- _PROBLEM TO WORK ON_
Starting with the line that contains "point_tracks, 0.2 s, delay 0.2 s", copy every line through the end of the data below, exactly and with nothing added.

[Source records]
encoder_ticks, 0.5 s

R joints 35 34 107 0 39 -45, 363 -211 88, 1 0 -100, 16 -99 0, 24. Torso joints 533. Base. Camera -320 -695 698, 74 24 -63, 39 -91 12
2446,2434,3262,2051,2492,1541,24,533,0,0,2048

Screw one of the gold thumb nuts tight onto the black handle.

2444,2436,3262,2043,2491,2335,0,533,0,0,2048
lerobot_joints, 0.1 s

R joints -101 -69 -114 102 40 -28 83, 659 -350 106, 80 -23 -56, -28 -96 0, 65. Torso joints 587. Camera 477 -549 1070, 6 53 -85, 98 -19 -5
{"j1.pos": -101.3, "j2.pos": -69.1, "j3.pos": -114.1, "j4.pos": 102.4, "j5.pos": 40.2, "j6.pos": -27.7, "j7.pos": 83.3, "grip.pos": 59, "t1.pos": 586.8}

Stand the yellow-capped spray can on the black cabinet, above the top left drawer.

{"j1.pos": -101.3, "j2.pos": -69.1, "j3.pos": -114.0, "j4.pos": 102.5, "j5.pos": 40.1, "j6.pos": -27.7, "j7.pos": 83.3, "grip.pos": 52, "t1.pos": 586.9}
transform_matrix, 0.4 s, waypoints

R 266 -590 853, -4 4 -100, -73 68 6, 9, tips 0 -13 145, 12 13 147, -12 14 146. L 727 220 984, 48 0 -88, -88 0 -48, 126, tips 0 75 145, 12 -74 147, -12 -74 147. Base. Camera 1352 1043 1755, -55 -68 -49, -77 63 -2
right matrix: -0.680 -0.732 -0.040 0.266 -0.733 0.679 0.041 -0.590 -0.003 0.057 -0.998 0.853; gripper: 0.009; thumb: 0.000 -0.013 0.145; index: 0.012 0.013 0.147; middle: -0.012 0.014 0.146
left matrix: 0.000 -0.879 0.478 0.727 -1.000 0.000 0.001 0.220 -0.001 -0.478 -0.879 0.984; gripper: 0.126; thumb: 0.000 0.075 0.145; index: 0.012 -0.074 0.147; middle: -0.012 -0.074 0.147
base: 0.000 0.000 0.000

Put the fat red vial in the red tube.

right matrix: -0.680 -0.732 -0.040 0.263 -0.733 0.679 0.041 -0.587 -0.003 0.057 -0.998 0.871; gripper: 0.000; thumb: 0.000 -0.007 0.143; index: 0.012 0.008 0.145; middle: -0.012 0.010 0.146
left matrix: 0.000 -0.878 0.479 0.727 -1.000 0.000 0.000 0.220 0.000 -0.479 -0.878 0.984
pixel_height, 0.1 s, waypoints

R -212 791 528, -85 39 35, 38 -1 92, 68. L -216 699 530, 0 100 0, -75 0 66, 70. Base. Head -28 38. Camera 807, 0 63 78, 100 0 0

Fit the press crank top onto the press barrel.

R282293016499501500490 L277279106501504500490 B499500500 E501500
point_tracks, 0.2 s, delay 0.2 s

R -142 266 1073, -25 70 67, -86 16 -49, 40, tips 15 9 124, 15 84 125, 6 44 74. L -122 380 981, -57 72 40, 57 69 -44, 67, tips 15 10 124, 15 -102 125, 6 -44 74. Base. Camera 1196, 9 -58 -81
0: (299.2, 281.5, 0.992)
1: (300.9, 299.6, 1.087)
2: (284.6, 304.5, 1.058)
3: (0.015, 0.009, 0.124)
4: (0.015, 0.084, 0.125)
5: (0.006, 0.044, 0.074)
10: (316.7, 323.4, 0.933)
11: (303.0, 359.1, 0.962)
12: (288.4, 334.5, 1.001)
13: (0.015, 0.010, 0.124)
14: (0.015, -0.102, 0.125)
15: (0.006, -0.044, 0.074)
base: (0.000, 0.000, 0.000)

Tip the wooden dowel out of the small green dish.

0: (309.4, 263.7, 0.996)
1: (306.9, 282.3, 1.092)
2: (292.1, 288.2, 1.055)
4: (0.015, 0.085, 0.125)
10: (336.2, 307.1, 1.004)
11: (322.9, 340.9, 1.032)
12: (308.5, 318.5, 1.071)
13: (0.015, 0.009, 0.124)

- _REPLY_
point_tracks, 0.2 s, delay 0.2 s

R -142 266 1073, -25 70 67, -86 16 -49, 40, tips 15 9 124, 15 84 125, 6 44 74. L -122 380 981, -57 72 40, 57 69 -44, 67, tips 15 10 124, 15 -102 125, 6 -44 74. Base. Camera 1196, 9 -58 -81
0: (299.2, 281.5, 0.992)
1: (300.9, 299.6, 1.087)
2: (284.6, 304.5, 1.058)
3: (0.015, 0.009, 0.124)
4: (0.015, 0.084, 0.125)
5: (0.006, 0.044, 0.074)
10: (316.7, 323.4, 0.933)
11: (303.0, 359.1, 0.962)
12: (288.4, 334.5, 1.001)
13: (0.015, 0.010, 0.124)
14: (0.015, -0.102, 0.125)
15: (0.006, -0.044, 0.074)
base: (0.000, 0.000, 0.000)

Tip the wooden dowel out of the small green dish.

0: (309.4, 263.7, 0.996)
1: (306.9, 282.3, 1.092)
2: (292.1, 288.2, 1.055)
4: (0.015, 0.085, 0.125)
10: (336.2, 307.1, 1.004)
11: (322.9, 340.9, 1.032)
12: (308.5, 318.5, 1.071)
13: (0.015, 0.009, 0.124)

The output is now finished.